Si le soutien mondial à la lutte d’Angela Davis a été possible, c’est certainement dû, bien sûr, à son statut d’ennemi absolu de l’establishment des années 1970 (femme, Noire, communiste), et de héros parfaitement légitime (moralement intouchable, très éduquée), mais surtout à la façon dont la militante afro-américaine a fait l’objet d’une véritable fétichisation, et dont son nom et son visage sont alors devenus la métonymie de toutes les luttes sociales qui s’agrégeaient à son histoire. Shola Lynch l’a bien compris, et travaille le motif Angela Davis comme une forme entre le mythe et la fiction : c’est audacieux, le pari fonctionne par moments, mais s’essuie parfois les pieds sur la véracité historique.

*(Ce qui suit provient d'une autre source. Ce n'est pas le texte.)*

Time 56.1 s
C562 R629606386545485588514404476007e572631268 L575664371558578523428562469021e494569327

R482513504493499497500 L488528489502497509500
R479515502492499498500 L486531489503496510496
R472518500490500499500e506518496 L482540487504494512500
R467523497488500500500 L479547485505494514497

À première vue, c’est un documentaire moderne assez classique, structuré par des témoignages, illustré par des images d’archive, embaumé d’un peu de musique : rien de révolutionnaire, donc. Le sujet, c’est Angela Davis, militante incontournable des droits des Noirs américains, contemporaine de ses grands leaders – King, Malcolm X, Carmichael – ou plutôt arrivant juste après eux ; elle fut mise sous le feu des projecteurs d’abord à travers son éviction du poste d’enseignante à UCLA par l’administration Reagan (alors gouverneur de Californie) pour son engagement communiste, et surtout durant son incarcération de près de deux ans, s’achevant sur un procès de portée mondiale, puisqu’il était devenu un véritable bras de fer politique sur la question de l’égalité des Noirs et des Blancs face à la justice. Si cet événement historique, au sens large (la lutte afro-américaine des années 1960 et 1970) a déjà été maintes fois traité, cet épisode reste assez méconnu dans ses détails pour justifier le documentaire : certes, c’est un peu passe-partout, mais pourquoi pas.
Nul n’est prophète…
À mesure que le film de Shola Lynch avance, chronologiquement, dans la vie d’Angela Davis, sa politisation progressive, et son érection en martyre de la cause Noire, l’académisme moderne pressenti à la base s’érode cependant : si ce n’est pour sa deuxième partie – le procès –, Free Angela affiche une certaine tendance à sacrifier la rigueur historique sur l’autel du storytelling. S’accommodant comme cela l’arrange de la linéarité temporelle – on nous présente notamment l’assassinat des différents prophètes de la défense des Noirs comme la conséquence d’une escalade de violence consécutive au licenciement de UCLA, ce qui est historiquement impossible –, Shola Lynch semble mener une vaste opération de maquillage, du moins de déformations choisies, permettant en fait de faire coïncider de force l’itinéraire de la militante avec les hauts et les bas de la lutte pour l’égalité raciale aux États-Unis.
Consciemment ou non, Shola Lynch travaille ainsi en droite lignée du phénomène qui a conduit à faire d’Angela Davis un martyr, de son procès un séisme politique (celui-là plus que tout autre procès de Noir américain), puis finalement de sa vie un évangile – annonciation dans les amphithéâtres de philosophie d’Allemagne, prêche dans les rues de San Diego, traversée du désert dans les pénitenciers pour femmes de Californie, résurrection lors d’un procès miraculeusement gagné. Dans la foulée, la militante est iconisée, fétichisée : elle devient une marque (on se contente de son prénom), et un logo (coupe afro, dents du bonheur) – voir à ce titre l’édifiante scène où l’inspecteur du FBI raconte sa traque sur la base de ce simple signalement. Free Angela s’ouvre donc sur des images déifiant ouvertement son héroïne. Sa silhouette unique et sans âge se découpe en contre-jour, alternée avec un montage de poursuites policières et d’archives sonores décrivant sa traque. Reprenant ensuite pied, le film ne cesse cependant jamais de projeter sur Angela Davis une mystification très osée, l’utilisant plus ou moins comme un personnage de fiction : ne pas rater la musique de blaxploitation rythmant le passage sur sa cavale.
C’est un terrain glissant, vu la réalité de la cause Noire dans les années 1970 ; il serait notamment gonflé de laisser entendre que la libération de la militante entraîne à la façon d’une locomotive tout le pays dans un happy end, et Shola Lynch n’en est pas très loin. Difficile pour nous d’éjecter toutes les images refoulées de l’inconscient collectif telles que nous les présentait The Black Power Mixtape il n’y a pas si longtemps. Shola Lynch voudrait le beurre et l’argent du beurre : c’est-à-dire à la fois faire la lumière sur Angela Davis et se contenter de sa silhouette (clipper son film, faire constamment sa propre bande-annonce). En résulte un documentaire bâti comme une fiction, pratique pas nouvelle laissant toujours un certain arrière-goût amer, une ambiguïté coupable, malgré son authentique audace.